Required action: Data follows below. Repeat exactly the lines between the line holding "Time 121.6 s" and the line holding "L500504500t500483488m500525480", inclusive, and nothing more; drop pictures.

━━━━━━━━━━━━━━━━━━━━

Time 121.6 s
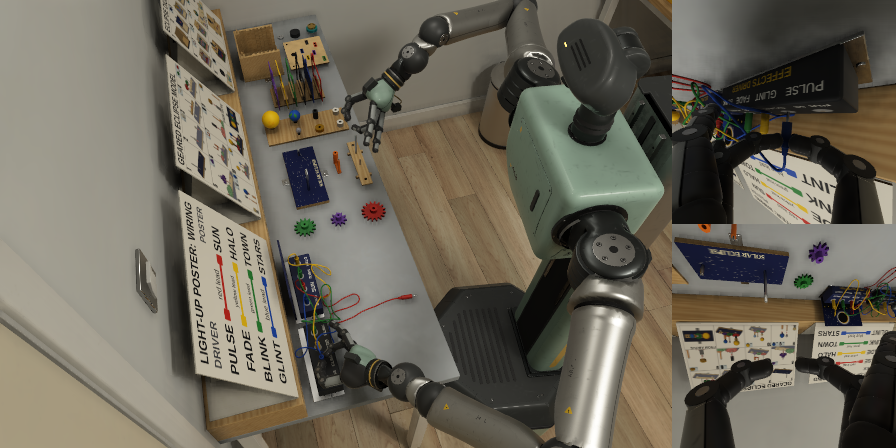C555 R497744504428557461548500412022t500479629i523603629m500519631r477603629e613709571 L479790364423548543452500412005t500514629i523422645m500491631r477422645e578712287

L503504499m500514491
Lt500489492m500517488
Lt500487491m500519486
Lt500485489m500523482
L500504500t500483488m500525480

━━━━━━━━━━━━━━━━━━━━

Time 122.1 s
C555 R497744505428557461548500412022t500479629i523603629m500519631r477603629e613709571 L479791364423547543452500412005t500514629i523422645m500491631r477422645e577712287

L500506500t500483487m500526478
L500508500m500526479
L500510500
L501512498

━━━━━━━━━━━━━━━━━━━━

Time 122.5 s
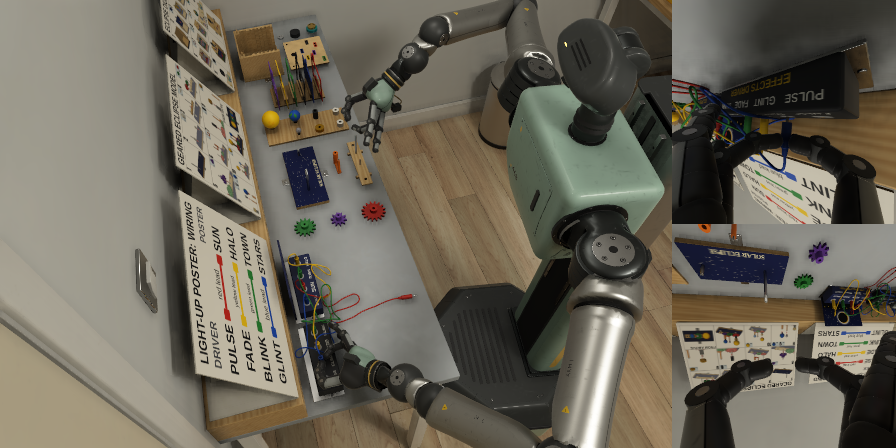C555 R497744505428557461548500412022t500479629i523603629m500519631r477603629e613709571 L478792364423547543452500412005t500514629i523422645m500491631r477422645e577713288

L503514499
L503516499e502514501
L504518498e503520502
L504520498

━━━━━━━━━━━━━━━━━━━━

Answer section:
Time 121.6 s
C555 R497744504428557461548500412022t500479629i523603629m500519631r477603629e613709571 L479790364423548543452500412005t500514629i523422645m500491631r477422645e578712287

L503504499m500514491
Lt500489492m500517488
Lt500487491m500519486
Lt500485489m500523482
L500504500t500483488m500525480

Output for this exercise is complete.